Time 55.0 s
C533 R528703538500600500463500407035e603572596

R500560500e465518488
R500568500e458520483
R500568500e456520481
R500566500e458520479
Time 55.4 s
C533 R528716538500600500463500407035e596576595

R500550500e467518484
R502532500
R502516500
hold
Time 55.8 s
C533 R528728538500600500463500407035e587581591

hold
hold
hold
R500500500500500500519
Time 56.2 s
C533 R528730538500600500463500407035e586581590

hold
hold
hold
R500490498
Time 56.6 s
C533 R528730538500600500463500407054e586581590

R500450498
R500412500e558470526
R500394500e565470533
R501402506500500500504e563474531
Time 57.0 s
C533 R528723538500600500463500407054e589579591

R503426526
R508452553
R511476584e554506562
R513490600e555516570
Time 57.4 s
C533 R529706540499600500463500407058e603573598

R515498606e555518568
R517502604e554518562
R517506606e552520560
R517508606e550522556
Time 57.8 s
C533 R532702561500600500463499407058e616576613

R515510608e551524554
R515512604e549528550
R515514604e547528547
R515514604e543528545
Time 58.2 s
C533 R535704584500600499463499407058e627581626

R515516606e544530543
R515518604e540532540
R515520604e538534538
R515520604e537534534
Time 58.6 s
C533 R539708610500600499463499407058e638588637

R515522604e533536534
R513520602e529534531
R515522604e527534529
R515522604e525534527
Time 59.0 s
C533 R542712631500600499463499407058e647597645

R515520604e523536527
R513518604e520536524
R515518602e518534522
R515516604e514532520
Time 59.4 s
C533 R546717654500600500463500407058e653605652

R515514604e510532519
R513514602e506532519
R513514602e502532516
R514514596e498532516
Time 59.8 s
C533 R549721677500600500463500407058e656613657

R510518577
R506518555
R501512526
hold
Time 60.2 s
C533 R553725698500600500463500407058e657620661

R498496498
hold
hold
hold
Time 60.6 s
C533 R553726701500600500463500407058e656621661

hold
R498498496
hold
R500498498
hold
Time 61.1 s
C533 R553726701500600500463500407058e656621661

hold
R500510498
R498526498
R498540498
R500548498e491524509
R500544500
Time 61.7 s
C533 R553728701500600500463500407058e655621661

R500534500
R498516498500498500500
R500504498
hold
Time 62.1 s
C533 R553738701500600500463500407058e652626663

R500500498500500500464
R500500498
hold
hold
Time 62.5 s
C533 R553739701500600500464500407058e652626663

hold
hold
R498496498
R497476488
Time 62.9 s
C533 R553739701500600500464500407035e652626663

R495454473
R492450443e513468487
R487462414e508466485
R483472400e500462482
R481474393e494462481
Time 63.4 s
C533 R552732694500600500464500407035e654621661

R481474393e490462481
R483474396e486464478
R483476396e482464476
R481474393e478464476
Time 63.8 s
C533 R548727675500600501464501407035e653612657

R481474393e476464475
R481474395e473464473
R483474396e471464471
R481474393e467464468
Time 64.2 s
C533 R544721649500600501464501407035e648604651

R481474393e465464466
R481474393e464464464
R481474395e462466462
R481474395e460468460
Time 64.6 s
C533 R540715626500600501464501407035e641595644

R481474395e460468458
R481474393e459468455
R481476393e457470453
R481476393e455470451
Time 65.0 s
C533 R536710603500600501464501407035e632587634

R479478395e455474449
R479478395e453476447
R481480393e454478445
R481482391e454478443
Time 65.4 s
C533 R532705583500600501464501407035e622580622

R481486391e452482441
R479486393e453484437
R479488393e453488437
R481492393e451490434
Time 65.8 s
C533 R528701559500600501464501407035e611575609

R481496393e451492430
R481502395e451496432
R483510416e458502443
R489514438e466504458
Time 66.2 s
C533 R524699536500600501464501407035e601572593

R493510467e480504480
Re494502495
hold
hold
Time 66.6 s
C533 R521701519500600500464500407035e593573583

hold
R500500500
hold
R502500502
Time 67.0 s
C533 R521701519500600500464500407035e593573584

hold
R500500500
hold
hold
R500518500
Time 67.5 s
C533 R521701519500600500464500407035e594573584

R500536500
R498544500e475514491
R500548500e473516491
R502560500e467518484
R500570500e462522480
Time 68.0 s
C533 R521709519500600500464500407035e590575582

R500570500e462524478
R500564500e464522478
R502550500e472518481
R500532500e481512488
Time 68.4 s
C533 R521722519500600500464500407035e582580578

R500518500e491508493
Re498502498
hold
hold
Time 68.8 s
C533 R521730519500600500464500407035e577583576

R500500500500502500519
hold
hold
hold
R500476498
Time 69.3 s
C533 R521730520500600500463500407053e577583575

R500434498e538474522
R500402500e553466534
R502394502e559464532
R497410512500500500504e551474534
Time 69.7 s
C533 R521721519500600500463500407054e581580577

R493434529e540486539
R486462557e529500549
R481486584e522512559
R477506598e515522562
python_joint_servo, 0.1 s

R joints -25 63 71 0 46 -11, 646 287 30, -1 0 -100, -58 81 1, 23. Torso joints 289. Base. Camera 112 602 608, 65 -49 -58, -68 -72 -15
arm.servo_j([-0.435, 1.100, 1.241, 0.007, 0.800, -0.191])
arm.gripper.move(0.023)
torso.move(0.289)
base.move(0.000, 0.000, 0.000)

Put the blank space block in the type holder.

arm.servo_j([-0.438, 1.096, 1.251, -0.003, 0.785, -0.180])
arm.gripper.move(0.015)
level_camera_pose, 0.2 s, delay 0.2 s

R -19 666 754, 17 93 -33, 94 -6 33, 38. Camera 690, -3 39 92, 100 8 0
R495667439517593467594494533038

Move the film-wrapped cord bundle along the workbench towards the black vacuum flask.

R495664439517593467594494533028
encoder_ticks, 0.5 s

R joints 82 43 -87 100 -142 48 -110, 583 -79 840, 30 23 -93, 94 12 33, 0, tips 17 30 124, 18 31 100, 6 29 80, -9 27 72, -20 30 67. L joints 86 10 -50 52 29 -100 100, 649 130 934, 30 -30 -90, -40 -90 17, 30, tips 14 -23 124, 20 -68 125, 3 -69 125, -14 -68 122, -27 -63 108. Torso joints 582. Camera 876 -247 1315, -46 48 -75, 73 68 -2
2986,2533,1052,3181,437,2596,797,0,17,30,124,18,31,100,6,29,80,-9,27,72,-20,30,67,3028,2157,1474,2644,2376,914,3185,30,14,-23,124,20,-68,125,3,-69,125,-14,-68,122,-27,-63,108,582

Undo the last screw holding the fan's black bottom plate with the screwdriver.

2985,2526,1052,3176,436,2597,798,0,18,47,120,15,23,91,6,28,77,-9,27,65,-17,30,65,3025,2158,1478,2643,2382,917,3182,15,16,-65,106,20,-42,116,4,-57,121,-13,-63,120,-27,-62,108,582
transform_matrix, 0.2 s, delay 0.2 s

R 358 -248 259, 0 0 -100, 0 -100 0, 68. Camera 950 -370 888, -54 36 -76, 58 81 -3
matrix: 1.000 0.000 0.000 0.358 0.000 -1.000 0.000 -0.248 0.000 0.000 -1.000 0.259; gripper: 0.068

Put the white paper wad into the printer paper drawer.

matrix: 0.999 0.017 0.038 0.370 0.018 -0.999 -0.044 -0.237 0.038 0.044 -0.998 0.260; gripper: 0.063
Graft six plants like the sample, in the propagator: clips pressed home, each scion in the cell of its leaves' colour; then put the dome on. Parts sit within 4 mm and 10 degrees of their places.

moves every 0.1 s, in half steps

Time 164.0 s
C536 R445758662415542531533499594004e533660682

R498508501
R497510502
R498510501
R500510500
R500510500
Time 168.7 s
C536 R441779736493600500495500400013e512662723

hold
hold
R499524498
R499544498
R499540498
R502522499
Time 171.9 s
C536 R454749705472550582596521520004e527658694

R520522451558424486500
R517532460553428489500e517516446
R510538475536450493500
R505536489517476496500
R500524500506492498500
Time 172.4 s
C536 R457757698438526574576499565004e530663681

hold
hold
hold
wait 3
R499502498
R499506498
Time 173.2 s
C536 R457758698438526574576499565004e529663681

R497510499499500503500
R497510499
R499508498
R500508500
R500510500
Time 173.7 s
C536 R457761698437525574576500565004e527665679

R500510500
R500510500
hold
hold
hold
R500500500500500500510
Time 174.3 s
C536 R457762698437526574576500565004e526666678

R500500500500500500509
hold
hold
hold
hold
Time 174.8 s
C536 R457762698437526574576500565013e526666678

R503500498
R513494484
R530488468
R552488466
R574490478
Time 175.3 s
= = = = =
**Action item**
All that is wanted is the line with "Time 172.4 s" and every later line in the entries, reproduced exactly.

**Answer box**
Time 172.4 s
C536 R457757698438526574576499565004e530663681

hold
hold
hold
wait 3
R499502498
R499506498
Time 173.2 s
C536 R457758698438526574576499565004e529663681

R497510499499500503500
R497510499
R499508498
R500508500
R500510500
Time 173.7 s
C536 R457761698437525574576500565004e527665679

R500510500
R500510500
hold
hold
hold
R500500500500500500510
Time 174.3 s
C536 R457762698437526574576500565004e526666678

R500500500500500500509
hold
hold
hold
hold
Time 174.8 s
C536 R457762698437526574576500565013e526666678

R503500498
R513494484
R530488468
R552488466
R574490478
Time 175.3 s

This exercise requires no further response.